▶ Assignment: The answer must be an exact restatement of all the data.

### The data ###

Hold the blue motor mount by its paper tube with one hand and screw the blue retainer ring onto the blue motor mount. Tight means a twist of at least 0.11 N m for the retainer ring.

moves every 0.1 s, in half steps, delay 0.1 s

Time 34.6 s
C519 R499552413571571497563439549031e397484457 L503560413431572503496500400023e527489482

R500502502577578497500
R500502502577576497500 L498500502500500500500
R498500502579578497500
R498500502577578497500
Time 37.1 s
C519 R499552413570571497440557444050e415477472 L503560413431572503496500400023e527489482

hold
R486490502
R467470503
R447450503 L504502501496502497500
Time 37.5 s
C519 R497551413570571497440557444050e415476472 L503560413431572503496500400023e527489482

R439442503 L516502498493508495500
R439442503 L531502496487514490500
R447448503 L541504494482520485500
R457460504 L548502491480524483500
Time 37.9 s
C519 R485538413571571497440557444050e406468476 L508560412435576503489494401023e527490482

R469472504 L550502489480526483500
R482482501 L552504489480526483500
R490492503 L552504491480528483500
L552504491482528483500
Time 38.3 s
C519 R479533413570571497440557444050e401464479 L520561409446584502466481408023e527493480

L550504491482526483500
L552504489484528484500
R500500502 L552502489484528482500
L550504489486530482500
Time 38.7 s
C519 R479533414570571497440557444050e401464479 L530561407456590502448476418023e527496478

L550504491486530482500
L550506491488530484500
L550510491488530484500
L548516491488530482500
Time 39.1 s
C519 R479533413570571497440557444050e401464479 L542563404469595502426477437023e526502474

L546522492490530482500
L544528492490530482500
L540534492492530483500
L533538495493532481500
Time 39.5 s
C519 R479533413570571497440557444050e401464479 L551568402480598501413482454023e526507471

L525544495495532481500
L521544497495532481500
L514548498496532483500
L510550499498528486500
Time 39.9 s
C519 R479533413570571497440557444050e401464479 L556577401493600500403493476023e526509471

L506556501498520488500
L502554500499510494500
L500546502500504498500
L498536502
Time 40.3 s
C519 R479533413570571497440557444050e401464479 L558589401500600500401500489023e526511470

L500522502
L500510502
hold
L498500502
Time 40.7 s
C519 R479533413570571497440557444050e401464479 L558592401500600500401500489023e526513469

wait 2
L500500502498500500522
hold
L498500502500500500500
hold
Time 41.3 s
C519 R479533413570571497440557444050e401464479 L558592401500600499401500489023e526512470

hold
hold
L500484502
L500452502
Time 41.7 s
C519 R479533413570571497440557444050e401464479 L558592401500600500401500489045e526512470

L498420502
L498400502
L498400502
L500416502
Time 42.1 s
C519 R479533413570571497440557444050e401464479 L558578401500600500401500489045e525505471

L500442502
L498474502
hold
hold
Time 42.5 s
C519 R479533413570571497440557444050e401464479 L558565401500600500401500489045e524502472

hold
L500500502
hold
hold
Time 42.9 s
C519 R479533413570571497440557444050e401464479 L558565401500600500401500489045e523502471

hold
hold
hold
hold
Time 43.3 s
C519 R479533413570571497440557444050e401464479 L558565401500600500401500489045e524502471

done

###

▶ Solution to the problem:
Hold the blue motor mount by its paper tube with one hand and screw the blue retainer ring onto the blue motor mount. Tight means a twist of at least 0.11 N m for the retainer ring.

moves every 0.1 s, in half steps, delay 0.1 s

Time 34.6 s
C519 R499552413571571497563439549031e397484457 L503560413431572503496500400023e527489482

R500502502577578497500
R500502502577576497500 L498500502500500500500
R498500502579578497500
R498500502577578497500
Time 37.1 s
C519 R499552413570571497440557444050e415477472 L503560413431572503496500400023e527489482

hold
R486490502
R467470503
R447450503 L504502501496502497500
Time 37.5 s
C519 R497551413570571497440557444050e415476472 L503560413431572503496500400023e527489482

R439442503 L516502498493508495500
R439442503 L531502496487514490500
R447448503 L541504494482520485500
R457460504 L548502491480524483500
Time 37.9 s
C519 R485538413571571497440557444050e406468476 L508560412435576503489494401023e527490482

R469472504 L550502489480526483500
R482482501 L552504489480526483500
R490492503 L552504491480528483500
L552504491482528483500
Time 38.3 s
C519 R479533413570571497440557444050e401464479 L520561409446584502466481408023e527493480

L550504491482526483500
L552504489484528484500
R500500502 L552502489484528482500
L550504489486530482500
Time 38.7 s
C519 R479533414570571497440557444050e401464479 L530561407456590502448476418023e527496478

L550504491486530482500
L550506491488530484500
L550510491488530484500
L548516491488530482500
Time 39.1 s
C519 R479533413570571497440557444050e401464479 L542563404469595502426477437023e526502474

L546522492490530482500
L544528492490530482500
L540534492492530483500
L533538495493532481500
Time 39.5 s
C519 R479533413570571497440557444050e401464479 L551568402480598501413482454023e526507471

L525544495495532481500
L521544497495532481500
L514548498496532483500
L510550499498528486500
Time 39.9 s
C519 R479533413570571497440557444050e401464479 L556577401493600500403493476023e526509471

L506556501498520488500
L502554500499510494500
L500546502500504498500
L498536502
Time 40.3 s
C519 R479533413570571497440557444050e401464479 L558589401500600500401500489023e526511470

L500522502
L500510502
hold
L498500502
Time 40.7 s
C519 R479533413570571497440557444050e401464479 L558592401500600500401500489023e526513469

wait 2
L500500502498500500522
hold
L498500502500500500500
hold
Time 41.3 s
C519 R479533413570571497440557444050e401464479 L558592401500600499401500489023e526512470

hold
hold
L500484502
L500452502
Time 41.7 s
C519 R479533413570571497440557444050e401464479 L558592401500600500401500489045e526512470

L498420502
L498400502
L498400502
L500416502
Time 42.1 s
C519 R479533413570571497440557444050e401464479 L558578401500600500401500489045e525505471

L500442502
L498474502
hold
hold
Time 42.5 s
C519 R479533413570571497440557444050e401464479 L558565401500600500401500489045e524502472

hold
L500500502
hold
hold
Time 42.9 s
C519 R479533413570571497440557444050e401464479 L558565401500600500401500489045e523502471

hold
hold
hold
hold
Time 43.3 s
C519 R479533413570571497440557444050e401464479 L558565401500600500401500489045e524502471

done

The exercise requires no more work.